Anggota Komisi VIII DPR dari Fraksi PDI-P Diah Pitaloka mengatakan, panitia kerja tersebut dibentuk dalam rapat tertutup Badan Legislasi DPR di Kompleks Parlemen, Senayan, Kamis (22/8/2019). “Ada tiga poin utama yang menjadi sorotan terkait substansi revisi UU Perkawinan,” ujar Diah yang menjadi salah satu anggota Panja Revisi UU Perkawinan.
Pertama, terkait batas usia pernikahan bagi perempuan dengan prinsip dan semangat dasar untuk melindungi anak. Ini sesuai dengan putusan MK pada 2018 yang memerintahkan DPR dan pemerintah merevisi UU tersebut dlm waktu paling lambat tiga tahun
Kedua, terkait perlu tidaknya pasal dispensasi yang membolehkan pernikahan di bawah usia dengan alasan tertentu. Ini pasal yang kerap dijadikan dasar untuk memaklumi dan membenarkan pernikahan anak. Ketiga, terkait batasan substansi revisi UU Perkawinan, agar perubahan tidak melebar ke pasal-pasal lain di luar perintah putusan MK.
Menurut Diah, pengusul meyakini revisi UU Perkawinan tetap terbatas pada pasal tertentu sesuai putusan MK. "Semangatnya tetap revisi terbatas untuk melindungi anak. Namun, kami tahu ketika sudah di tangan DPR, persoalan jadi tidak sederhana, tetapi semangat dasar kami tetap akan mengupayakan perubahan terbatas," katanya.
Pengusul meyakini revisi UU Perkawinan tetap terbatas pada pasal tertentu sesuai putusan MK.
Disambut gembira
Pembentukan Panja Revisi UU Perkawinan disambut gembira oleh sejumlah kalangan termasuk pemerintah. Panitia kerja diharapkan bekerja cepat sehingga perubahan terbatas dalam UU Perkawinan akan segera terwujud.
“Pembentukan Panja akan lebih memuluskan pembahasan RUU Perubahan Terbatas tentang UU Perkawinan, karena sudah mewakili utusan dari masing masing fraksi,” ujar Sekretaris Jenderal Koalisi Perempuan Indonesia (KPI), Dian Kartika Sari di Jakarta.
Dian menegaskan, RUU perubahan terbatas atas UU Perkawinan dapat disahkan sebelum jabatan anggota DPR periode 2014-2019 berakhir. Jika RUU tersebut disahkan, maka itu merupakan awal baru perjuangan hak anak dan kesetaraan jender.

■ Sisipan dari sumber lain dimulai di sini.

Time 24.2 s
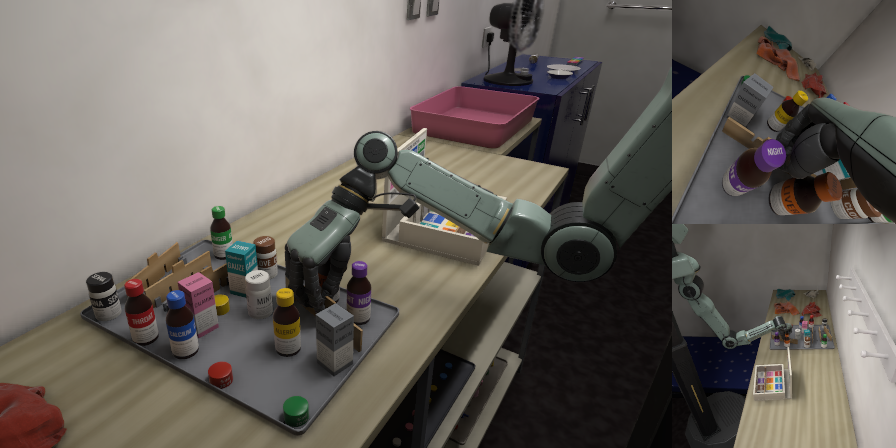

Setelah panja terbentuk, Dian berharap Panja DPR yang akan merevisi UU Perkawinan segera menyusun jadwal sidang, dan pemerintah sebagai leading sector bersama kementerian lain yang terkait, solid dan bekerjasama dalam menyiapkan substansi dari materi perubahan terbatas dari UU tersebut.
Selain itu dalam proses pembahasan RUU Perubahan Terbatas UU Perkawinan sebanyak mungkin organisasi masyarakat sipil terlibat dalam proses pembahasan hingga pengesahan perubahan UU tersebut.
Pemerintah sudah siap
Deputi Tumbuh Kembang Anak Kementerian Pemberdayaan Perempuan dan Perlindungan Anak, Lenny N Rosalin, juga sangat gembira dengan pembentukan panja tersebut. “Pemerintah sudah menyiapkan naskah akademis dan rancangan undang-undang nya, dan diharapkan dapat segera dibahas dengan Dewan Perwakilan Rakyat,” ujar Lenny.
Seperti diberitakan, MK pada 13 Desember 2018 memutuskan bahwa perkawinan anak, khususnya perempuan berusia 16 tahun, bertentangan dengan UUD 1945 dan tidak memiliki kekuatan hukum mengikat. Pasal 7 Ayat (1) UU Nomor 1 Tahun 1974 yang mensyaratkan usia minimal perempuan menikah 16 tahun dan laki-laki 19 tahun dinilai diskriminatif.
Adapun Pasal 7 Ayat (1) berbunyi, ”Perkawinan hanya diizinkan jika pihak pria sudah mencapai umur 19 (sembilan belas) tahun dan pihak wanita sudah mencapai umur 16 (enam belas) tahun”. Dalam putusannya, MK memerintahkan pembentuk UU dalam jangka waktu tiga tahun mengubah UU itu.